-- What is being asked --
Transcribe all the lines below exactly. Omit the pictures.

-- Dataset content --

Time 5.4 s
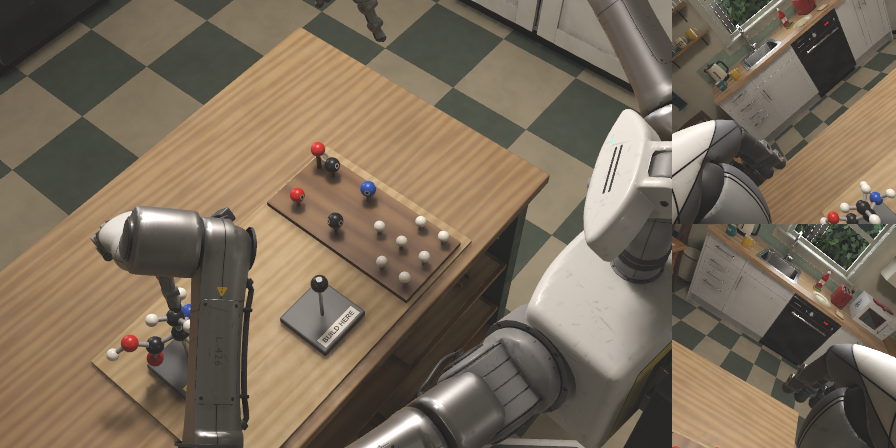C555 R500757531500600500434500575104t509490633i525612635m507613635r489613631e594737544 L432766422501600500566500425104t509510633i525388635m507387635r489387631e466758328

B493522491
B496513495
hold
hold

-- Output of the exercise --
Time 5.4 s
C555 R500757531500600500434500575104t509490633i525612635m507613635r489613631e594737544 L432766422501600500566500425104t509510633i525388635m507387635r489387631e466758328

B493522491
B496513495
hold
hold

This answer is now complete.